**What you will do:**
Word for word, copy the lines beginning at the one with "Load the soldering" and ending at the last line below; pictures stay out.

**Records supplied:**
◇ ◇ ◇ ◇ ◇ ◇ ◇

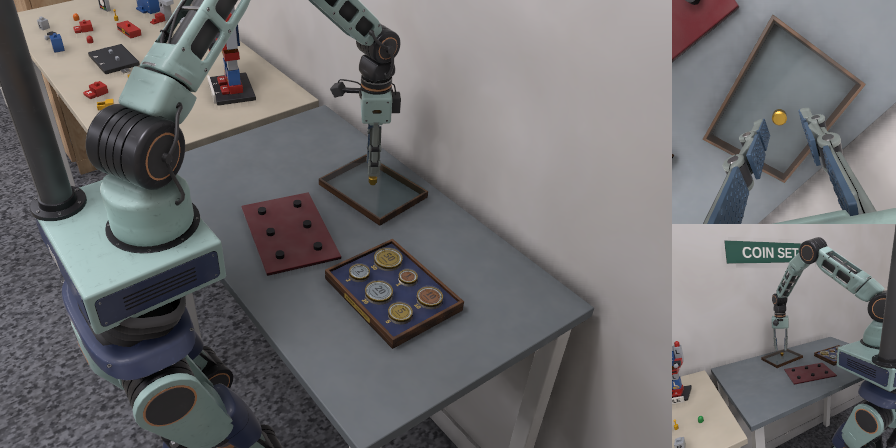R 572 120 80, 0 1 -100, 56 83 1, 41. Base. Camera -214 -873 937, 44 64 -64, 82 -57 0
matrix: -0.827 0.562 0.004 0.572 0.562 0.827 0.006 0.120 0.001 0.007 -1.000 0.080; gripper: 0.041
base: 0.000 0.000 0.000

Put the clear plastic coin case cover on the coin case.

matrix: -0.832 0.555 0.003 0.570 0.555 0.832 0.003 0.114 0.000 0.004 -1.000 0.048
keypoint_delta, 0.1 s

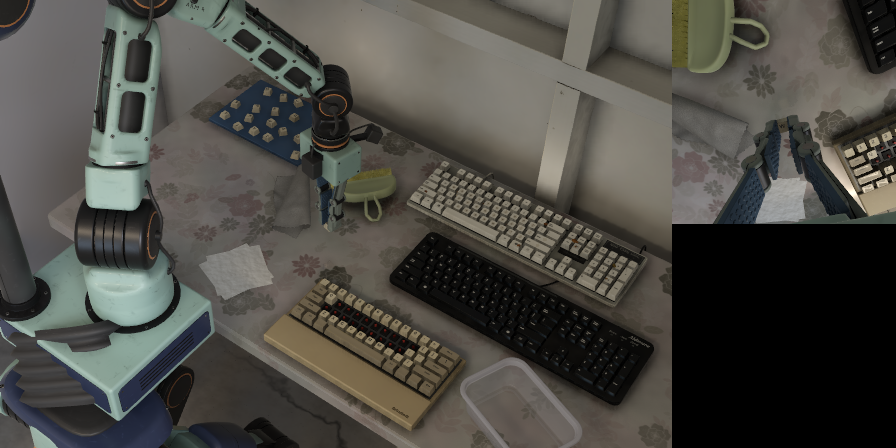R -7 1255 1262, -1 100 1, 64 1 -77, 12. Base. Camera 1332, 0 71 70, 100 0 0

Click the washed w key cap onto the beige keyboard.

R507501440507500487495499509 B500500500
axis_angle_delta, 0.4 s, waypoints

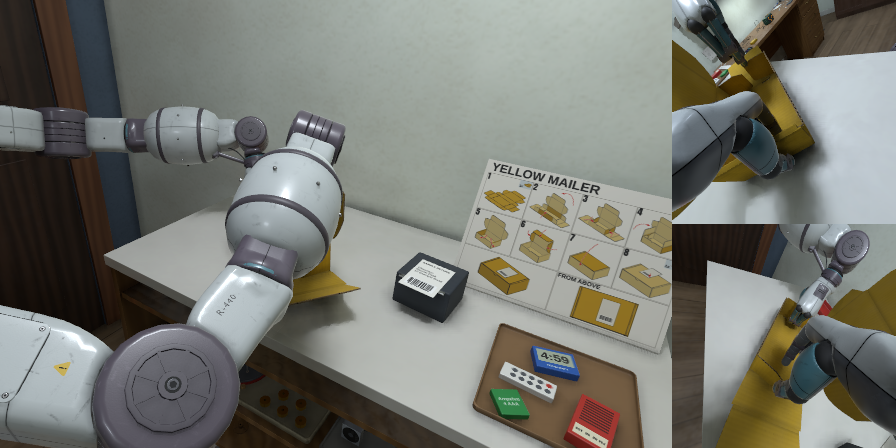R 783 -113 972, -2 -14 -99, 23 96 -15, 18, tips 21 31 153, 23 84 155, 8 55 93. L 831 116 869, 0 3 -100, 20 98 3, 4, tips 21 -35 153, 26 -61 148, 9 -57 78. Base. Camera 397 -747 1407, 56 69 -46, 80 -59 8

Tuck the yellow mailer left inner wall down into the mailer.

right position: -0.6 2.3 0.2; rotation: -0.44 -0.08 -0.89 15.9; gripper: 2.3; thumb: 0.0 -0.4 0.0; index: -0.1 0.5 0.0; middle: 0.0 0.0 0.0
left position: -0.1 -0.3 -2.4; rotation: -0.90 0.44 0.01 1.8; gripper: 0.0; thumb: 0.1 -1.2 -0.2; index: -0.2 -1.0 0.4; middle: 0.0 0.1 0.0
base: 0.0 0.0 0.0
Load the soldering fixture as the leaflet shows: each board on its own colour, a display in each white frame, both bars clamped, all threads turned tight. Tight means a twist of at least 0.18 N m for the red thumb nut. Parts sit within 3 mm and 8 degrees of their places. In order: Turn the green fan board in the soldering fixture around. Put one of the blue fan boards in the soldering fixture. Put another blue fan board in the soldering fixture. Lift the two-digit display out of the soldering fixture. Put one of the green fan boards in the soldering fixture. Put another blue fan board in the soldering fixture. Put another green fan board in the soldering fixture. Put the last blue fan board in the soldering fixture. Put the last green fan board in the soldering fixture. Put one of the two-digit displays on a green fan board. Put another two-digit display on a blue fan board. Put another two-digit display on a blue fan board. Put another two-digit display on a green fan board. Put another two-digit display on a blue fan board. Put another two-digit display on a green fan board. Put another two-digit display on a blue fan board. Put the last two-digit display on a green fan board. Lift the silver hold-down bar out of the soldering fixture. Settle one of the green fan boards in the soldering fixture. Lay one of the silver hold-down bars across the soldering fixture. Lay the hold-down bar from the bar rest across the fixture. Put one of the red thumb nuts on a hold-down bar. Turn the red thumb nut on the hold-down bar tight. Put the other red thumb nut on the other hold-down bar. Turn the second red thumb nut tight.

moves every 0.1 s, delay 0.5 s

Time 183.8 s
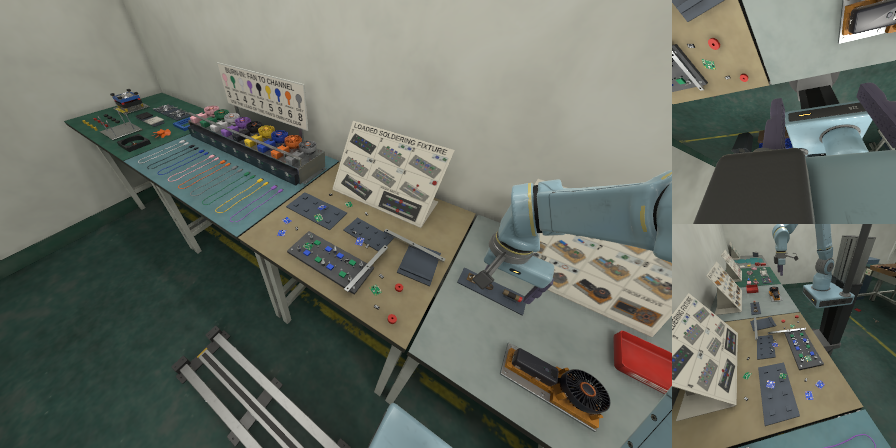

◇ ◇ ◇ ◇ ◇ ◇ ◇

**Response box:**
Load the soldering fixture as the leaflet shows: each board on its own colour, a display in each white frame, both bars clamped, all threads turned tight. Tight means a twist of at least 0.18 N m for the red thumb nut. Parts sit within 3 mm and 8 degrees of their places. In order: Turn the green fan board in the soldering fixture around. Put one of the blue fan boards in the soldering fixture. Put another blue fan board in the soldering fixture. Lift the two-digit display out of the soldering fixture. Put one of the green fan boards in the soldering fixture. Put another blue fan board in the soldering fixture. Put another green fan board in the soldering fixture. Put the last blue fan board in the soldering fixture. Put the last green fan board in the soldering fixture. Put one of the two-digit displays on a green fan board. Put another two-digit display on a blue fan board. Put another two-digit display on a blue fan board. Put another two-digit display on a green fan board. Put another two-digit display on a blue fan board. Put another two-digit display on a green fan board. Put another two-digit display on a blue fan board. Put the last two-digit display on a green fan board. Lift the silver hold-down bar out of the soldering fixture. Settle one of the green fan boards in the soldering fixture. Lay one of the silver hold-down bars across the soldering fixture. Lay the hold-down bar from the bar rest across the fixture. Put one of the red thumb nuts on a hold-down bar. Turn the red thumb nut on the hold-down bar tight. Put the other red thumb nut on the other hold-down bar. Turn the second red thumb nut tight.

moves every 0.1 s, delay 0.5 s

Time 183.8 s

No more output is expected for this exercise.